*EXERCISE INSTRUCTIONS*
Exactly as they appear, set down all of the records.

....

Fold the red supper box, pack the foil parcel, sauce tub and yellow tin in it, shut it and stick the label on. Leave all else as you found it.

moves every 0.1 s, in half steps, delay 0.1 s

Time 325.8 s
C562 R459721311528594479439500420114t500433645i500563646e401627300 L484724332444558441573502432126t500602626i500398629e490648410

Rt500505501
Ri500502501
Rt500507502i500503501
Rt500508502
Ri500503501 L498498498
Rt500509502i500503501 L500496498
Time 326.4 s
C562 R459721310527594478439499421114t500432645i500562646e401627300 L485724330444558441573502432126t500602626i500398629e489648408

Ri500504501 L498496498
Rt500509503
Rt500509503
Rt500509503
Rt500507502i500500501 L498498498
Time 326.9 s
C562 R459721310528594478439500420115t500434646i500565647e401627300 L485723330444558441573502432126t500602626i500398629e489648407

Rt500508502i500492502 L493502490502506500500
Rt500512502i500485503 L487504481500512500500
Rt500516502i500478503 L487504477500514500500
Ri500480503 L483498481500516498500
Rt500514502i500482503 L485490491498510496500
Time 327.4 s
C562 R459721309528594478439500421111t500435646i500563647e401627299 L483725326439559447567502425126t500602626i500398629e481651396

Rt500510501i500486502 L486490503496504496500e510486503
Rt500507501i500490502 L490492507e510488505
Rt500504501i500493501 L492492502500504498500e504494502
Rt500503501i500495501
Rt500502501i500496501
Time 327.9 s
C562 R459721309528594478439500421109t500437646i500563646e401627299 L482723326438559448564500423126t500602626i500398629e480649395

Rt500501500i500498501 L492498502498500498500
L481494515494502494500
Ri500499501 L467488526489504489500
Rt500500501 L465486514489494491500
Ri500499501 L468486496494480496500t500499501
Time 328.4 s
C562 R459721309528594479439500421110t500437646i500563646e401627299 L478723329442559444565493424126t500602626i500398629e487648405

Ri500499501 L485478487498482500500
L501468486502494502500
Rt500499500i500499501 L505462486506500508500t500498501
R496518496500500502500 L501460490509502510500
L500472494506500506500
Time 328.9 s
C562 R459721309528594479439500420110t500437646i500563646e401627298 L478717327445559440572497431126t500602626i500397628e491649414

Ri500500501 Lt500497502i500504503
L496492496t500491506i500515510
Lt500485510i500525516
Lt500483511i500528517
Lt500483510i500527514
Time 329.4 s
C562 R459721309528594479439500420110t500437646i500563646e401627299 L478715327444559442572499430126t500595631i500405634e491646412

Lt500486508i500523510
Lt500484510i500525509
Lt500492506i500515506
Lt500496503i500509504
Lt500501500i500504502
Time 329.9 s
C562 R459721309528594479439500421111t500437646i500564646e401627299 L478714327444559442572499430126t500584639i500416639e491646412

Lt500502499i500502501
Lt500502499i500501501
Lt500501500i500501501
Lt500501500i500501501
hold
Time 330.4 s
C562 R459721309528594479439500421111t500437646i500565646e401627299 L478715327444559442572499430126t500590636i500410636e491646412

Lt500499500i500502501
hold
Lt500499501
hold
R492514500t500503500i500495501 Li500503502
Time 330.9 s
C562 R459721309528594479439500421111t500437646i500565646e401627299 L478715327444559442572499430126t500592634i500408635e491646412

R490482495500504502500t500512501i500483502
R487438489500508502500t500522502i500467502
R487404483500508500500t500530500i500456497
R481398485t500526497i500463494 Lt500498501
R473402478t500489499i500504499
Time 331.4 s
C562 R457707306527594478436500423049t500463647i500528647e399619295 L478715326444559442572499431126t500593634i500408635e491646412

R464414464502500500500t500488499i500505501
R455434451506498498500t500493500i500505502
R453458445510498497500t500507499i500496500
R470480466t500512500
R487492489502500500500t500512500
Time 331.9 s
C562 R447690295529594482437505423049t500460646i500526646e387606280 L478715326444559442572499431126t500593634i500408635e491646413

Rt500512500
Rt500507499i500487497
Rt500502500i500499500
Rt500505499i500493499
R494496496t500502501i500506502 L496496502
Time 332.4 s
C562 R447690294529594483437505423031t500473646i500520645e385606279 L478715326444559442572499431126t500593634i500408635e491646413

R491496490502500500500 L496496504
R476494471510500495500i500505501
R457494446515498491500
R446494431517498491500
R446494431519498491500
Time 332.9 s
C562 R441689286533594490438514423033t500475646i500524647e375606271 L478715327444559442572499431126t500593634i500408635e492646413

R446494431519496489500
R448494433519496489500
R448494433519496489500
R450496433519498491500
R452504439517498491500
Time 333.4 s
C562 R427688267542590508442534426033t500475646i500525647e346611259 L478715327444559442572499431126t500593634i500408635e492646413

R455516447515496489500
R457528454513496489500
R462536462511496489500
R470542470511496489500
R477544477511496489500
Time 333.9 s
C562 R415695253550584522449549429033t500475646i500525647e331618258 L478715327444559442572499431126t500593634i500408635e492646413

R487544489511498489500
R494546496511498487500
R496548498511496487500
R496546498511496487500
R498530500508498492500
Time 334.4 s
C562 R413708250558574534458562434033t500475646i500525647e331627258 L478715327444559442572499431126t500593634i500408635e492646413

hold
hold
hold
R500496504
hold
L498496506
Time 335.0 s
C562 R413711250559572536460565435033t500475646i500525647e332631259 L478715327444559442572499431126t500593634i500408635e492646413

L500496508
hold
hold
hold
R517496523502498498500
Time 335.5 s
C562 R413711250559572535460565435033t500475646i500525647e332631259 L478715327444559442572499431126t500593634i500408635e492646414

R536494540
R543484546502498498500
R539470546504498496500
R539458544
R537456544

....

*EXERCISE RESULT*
Fold the red supper box, pack the foil parcel, sauce tub and yellow tin in it, shut it and stick the label on. Leave all else as you found it.

moves every 0.1 s, in half steps, delay 0.1 s

Time 325.8 s
C562 R459721311528594479439500420114t500433645i500563646e401627300 L484724332444558441573502432126t500602626i500398629e490648410

Rt500505501
Ri500502501
Rt500507502i500503501
Rt500508502
Ri500503501 L498498498
Rt500509502i500503501 L500496498
Time 326.4 s
C562 R459721310527594478439499421114t500432645i500562646e401627300 L485724330444558441573502432126t500602626i500398629e489648408

Ri500504501 L498496498
Rt500509503
Rt500509503
Rt500509503
Rt500507502i500500501 L498498498
Time 326.9 s
C562 R459721310528594478439500420115t500434646i500565647e401627300 L485723330444558441573502432126t500602626i500398629e489648407

Rt500508502i500492502 L493502490502506500500
Rt500512502i500485503 L487504481500512500500
Rt500516502i500478503 L487504477500514500500
Ri500480503 L483498481500516498500
Rt500514502i500482503 L485490491498510496500
Time 327.4 s
C562 R459721309528594478439500421111t500435646i500563647e401627299 L483725326439559447567502425126t500602626i500398629e481651396

Rt500510501i500486502 L486490503496504496500e510486503
Rt500507501i500490502 L490492507e510488505
Rt500504501i500493501 L492492502500504498500e504494502
Rt500503501i500495501
Rt500502501i500496501
Time 327.9 s
C562 R459721309528594478439500421109t500437646i500563646e401627299 L482723326438559448564500423126t500602626i500398629e480649395

Rt500501500i500498501 L492498502498500498500
L481494515494502494500
Ri500499501 L467488526489504489500
Rt500500501 L465486514489494491500
Ri500499501 L468486496494480496500t500499501
Time 328.4 s
C562 R459721309528594479439500421110t500437646i500563646e401627299 L478723329442559444565493424126t500602626i500398629e487648405

Ri500499501 L485478487498482500500
L501468486502494502500
Rt500499500i500499501 L505462486506500508500t500498501
R496518496500500502500 L501460490509502510500
L500472494506500506500
Time 328.9 s
C562 R459721309528594479439500420110t500437646i500563646e401627298 L478717327445559440572497431126t500602626i500397628e491649414

Ri500500501 Lt500497502i500504503
L496492496t500491506i500515510
Lt500485510i500525516
Lt500483511i500528517
Lt500483510i500527514
Time 329.4 s
C562 R459721309528594479439500420110t500437646i500563646e401627299 L478715327444559442572499430126t500595631i500405634e491646412

Lt500486508i500523510
Lt500484510i500525509
Lt500492506i500515506
Lt500496503i500509504
Lt500501500i500504502
Time 329.9 s
C562 R459721309528594479439500421111t500437646i500564646e401627299 L478714327444559442572499430126t500584639i500416639e491646412

Lt500502499i500502501
Lt500502499i500501501
Lt500501500i500501501
Lt500501500i500501501
hold
Time 330.4 s
C562 R459721309528594479439500421111t500437646i500565646e401627299 L478715327444559442572499430126t500590636i500410636e491646412

Lt500499500i500502501
hold
Lt500499501
hold
R492514500t500503500i500495501 Li500503502
Time 330.9 s
C562 R459721309528594479439500421111t500437646i500565646e401627299 L478715327444559442572499430126t500592634i500408635e491646412

R490482495500504502500t500512501i500483502
R487438489500508502500t500522502i500467502
R487404483500508500500t500530500i500456497
R481398485t500526497i500463494 Lt500498501
R473402478t500489499i500504499
Time 331.4 s
C562 R457707306527594478436500423049t500463647i500528647e399619295 L478715326444559442572499431126t500593634i500408635e491646412

R464414464502500500500t500488499i500505501
R455434451506498498500t500493500i500505502
R453458445510498497500t500507499i500496500
R470480466t500512500
R487492489502500500500t500512500
Time 331.9 s
C562 R447690295529594482437505423049t500460646i500526646e387606280 L478715326444559442572499431126t500593634i500408635e491646413

Rt500512500
Rt500507499i500487497
Rt500502500i500499500
Rt500505499i500493499
R494496496t500502501i500506502 L496496502
Time 332.4 s
C562 R447690294529594483437505423031t500473646i500520645e385606279 L478715326444559442572499431126t500593634i500408635e491646413

R491496490502500500500 L496496504
R476494471510500495500i500505501
R457494446515498491500
R446494431517498491500
R446494431519498491500
Time 332.9 s
C562 R441689286533594490438514423033t500475646i500524647e375606271 L478715327444559442572499431126t500593634i500408635e492646413

R446494431519496489500
R448494433519496489500
R448494433519496489500
R450496433519498491500
R452504439517498491500
Time 333.4 s
C562 R427688267542590508442534426033t500475646i500525647e346611259 L478715327444559442572499431126t500593634i500408635e492646413

R455516447515496489500
R457528454513496489500
R462536462511496489500
R470542470511496489500
R477544477511496489500
Time 333.9 s
C562 R415695253550584522449549429033t500475646i500525647e331618258 L478715327444559442572499431126t500593634i500408635e492646413

R487544489511498489500
R494546496511498487500
R496548498511496487500
R496546498511496487500
R498530500508498492500
Time 334.4 s
C562 R413708250558574534458562434033t500475646i500525647e331627258 L478715327444559442572499431126t500593634i500408635e492646413

hold
hold
hold
R500496504
hold
L498496506
Time 335.0 s
C562 R413711250559572536460565435033t500475646i500525647e332631259 L478715327444559442572499431126t500593634i500408635e492646413

L500496508
hold
hold
hold
R517496523502498498500
Time 335.5 s
C562 R413711250559572535460565435033t500475646i500525647e332631259 L478715327444559442572499431126t500593634i500408635e492646414

R536494540
R543484546502498498500
R539470546504498496500
R539458544
R537456544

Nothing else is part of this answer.